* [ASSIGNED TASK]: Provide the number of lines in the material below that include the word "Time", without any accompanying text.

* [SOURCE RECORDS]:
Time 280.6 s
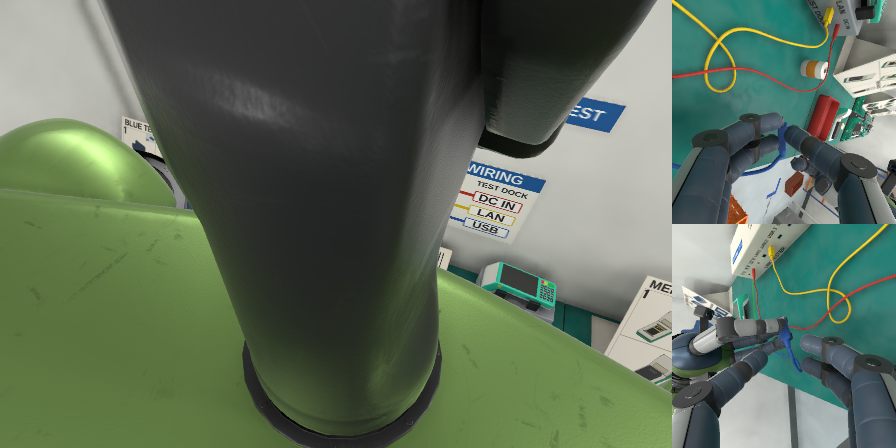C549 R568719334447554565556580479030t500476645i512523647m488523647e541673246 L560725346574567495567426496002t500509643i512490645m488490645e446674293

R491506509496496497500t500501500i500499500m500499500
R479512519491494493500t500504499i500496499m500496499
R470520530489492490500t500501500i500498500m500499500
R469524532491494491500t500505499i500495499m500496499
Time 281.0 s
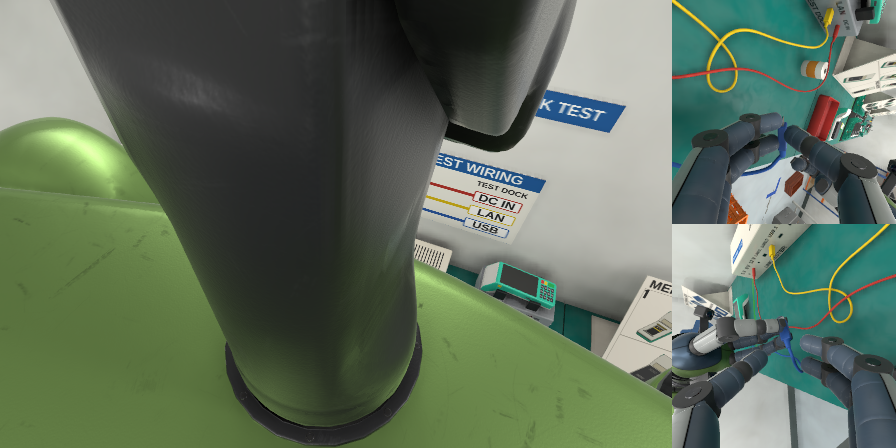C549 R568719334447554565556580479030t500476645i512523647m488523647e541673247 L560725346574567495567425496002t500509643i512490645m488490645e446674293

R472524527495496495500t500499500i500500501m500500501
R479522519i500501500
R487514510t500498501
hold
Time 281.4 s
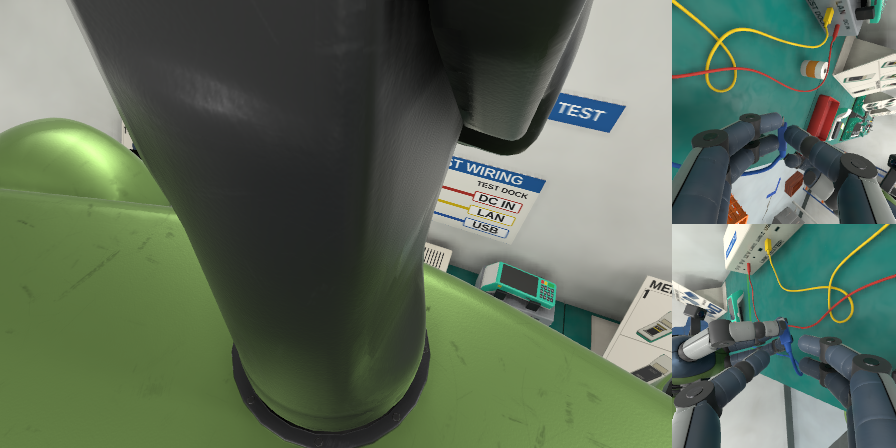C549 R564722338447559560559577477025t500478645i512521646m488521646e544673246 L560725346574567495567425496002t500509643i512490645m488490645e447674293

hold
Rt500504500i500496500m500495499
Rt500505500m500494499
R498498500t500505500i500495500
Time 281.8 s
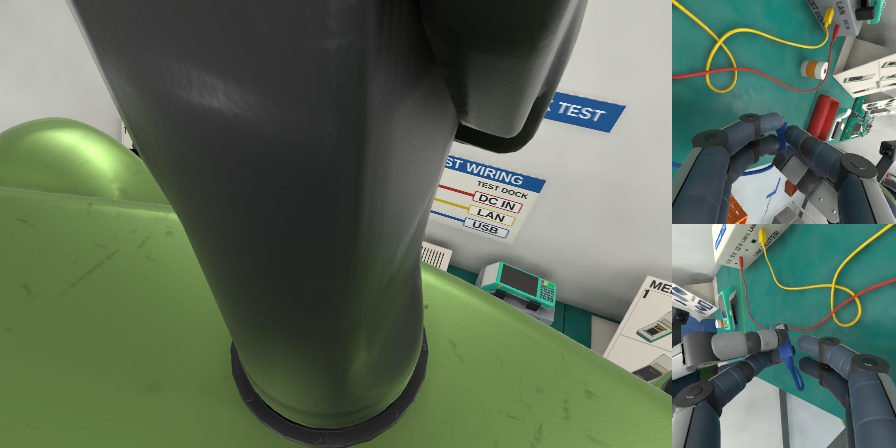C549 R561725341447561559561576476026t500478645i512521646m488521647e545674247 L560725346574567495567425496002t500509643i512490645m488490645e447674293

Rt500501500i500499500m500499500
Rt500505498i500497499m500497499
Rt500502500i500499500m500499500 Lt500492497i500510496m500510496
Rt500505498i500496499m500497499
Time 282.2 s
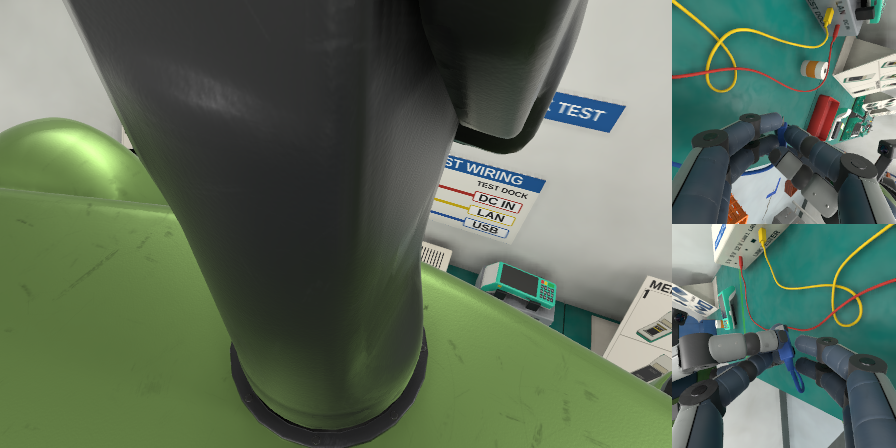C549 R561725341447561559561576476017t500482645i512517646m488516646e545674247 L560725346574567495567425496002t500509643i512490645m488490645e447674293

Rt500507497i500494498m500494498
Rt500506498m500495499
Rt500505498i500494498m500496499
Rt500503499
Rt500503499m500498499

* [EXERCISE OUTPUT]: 5